Indian merchant communities (Chettiars, Marwaris, Gujarati traders) built commercial networks across Asia based on reputation for honoring agreements. Their word was their bond, backed by community enforcement. This enabled them to operate across vast distances without formal legal systems, conducting business worth millions on verbal commitments.

Verses

कृष्यः पशुपाल्यं वाणिज्या च वार्ता

kṛṣyaḥ paśu-pālyaṃ vāṇijyā ca vārtā

Agriculture, cattle-rearing, and trade constitute productive economic activity (varta).

Kautilya identifies the three fundamental economic activities that sustain civilization.
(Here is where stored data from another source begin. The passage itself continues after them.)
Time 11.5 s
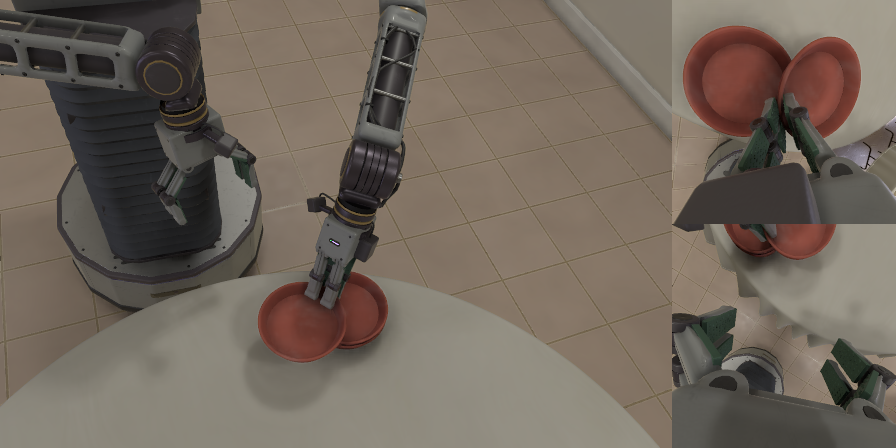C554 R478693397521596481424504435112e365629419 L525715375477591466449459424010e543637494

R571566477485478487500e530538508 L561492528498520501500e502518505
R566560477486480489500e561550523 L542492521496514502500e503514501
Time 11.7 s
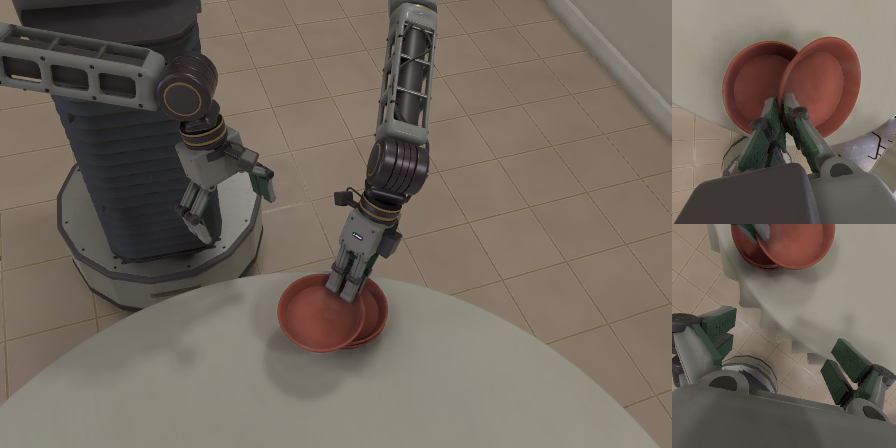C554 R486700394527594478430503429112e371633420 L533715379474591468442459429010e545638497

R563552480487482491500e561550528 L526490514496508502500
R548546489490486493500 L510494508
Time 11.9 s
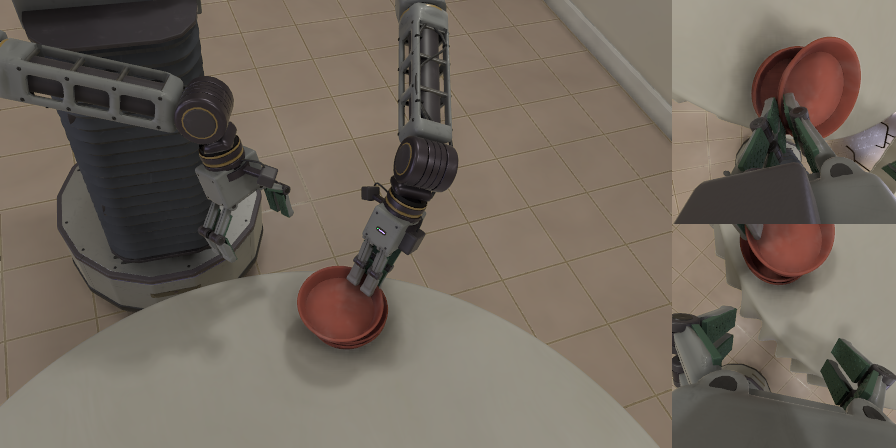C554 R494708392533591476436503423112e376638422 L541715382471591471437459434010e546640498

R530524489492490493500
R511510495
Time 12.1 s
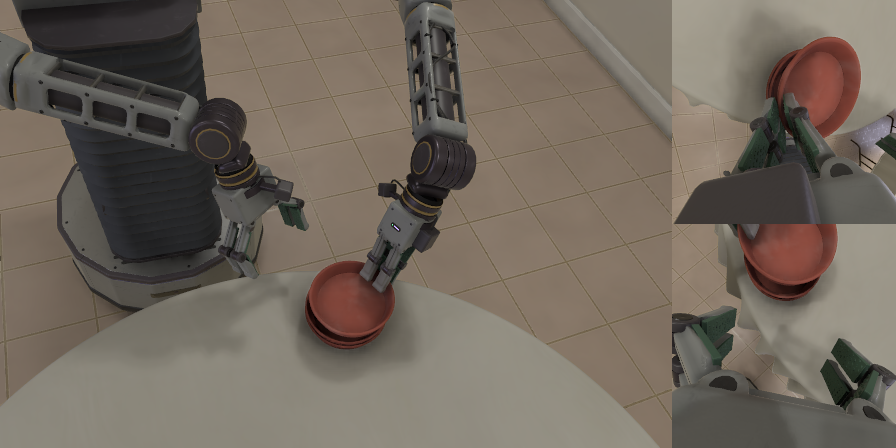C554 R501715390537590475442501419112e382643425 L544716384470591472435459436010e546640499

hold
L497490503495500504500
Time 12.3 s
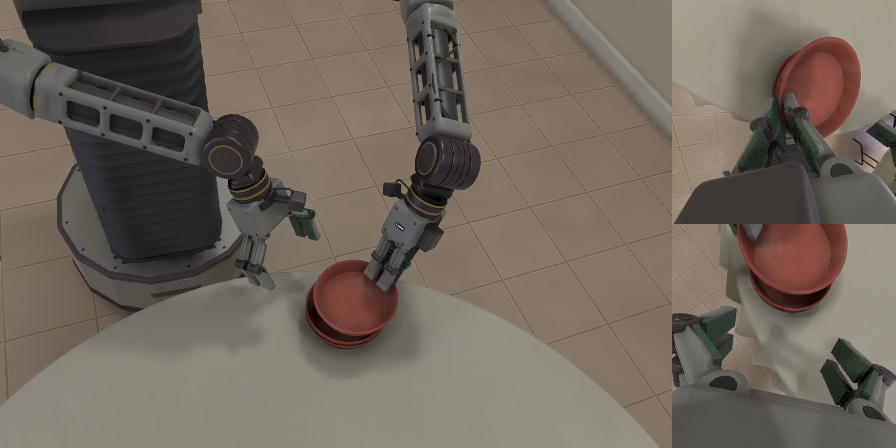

Notice that none can be perfectly performed by a single individual - they require specialization and exchange.

Book 1, Chapter 4, Verse 1-3 (R.P. Kangle)

कोशमूलो दण्डः दण्डमूलं राष्ट्रम्

kośa-mūlo daṇḍaḥ daṇḍa-mūlaṃ rāṣṭram

The treasury is the foundation of the rod (state power); the rod is the foundation of the state.

This reveals Kautilya's economic understanding of governance. State authority (danda) requires resources (kosha), and resources come from a prosperous economy.

Book 2, Chapter 1, Verse 1-2 (L.N. Rangarajan)

मित्रलाभो ज्ञानतः

mitra-lābho jñānataḥ

The gaining of friends/allies comes from knowledge.

Kautilya recognizes that cooperation - whether in friendship, alliance, or trade - is built on mutual understanding and knowledge. You cannot cooperate with people you don't know or understand.

Book 1, Chapter 15, Verse 12 (Patrick Olivelle)

Case studies

The Mauryan Economic System

Under Chandragupta and Kautilya, the Mauryan Empire created one of antiquity's most sophisticated economies. Standardized weights and measures, protected trade routes, specialized state departments, extensive irrigation systems, regulated markets, and contract enforcement enabled unprecedented prosperity.

The Mauryan system embodied Kautilya's principles: the state provided infrastructure and security (enabling cooperation), enforced contracts (making trade reliable), standardized measures (preventing fraud), and protected producers (ensuring they kept fruits of labor). This created conditions where specialization and exchange could flourish.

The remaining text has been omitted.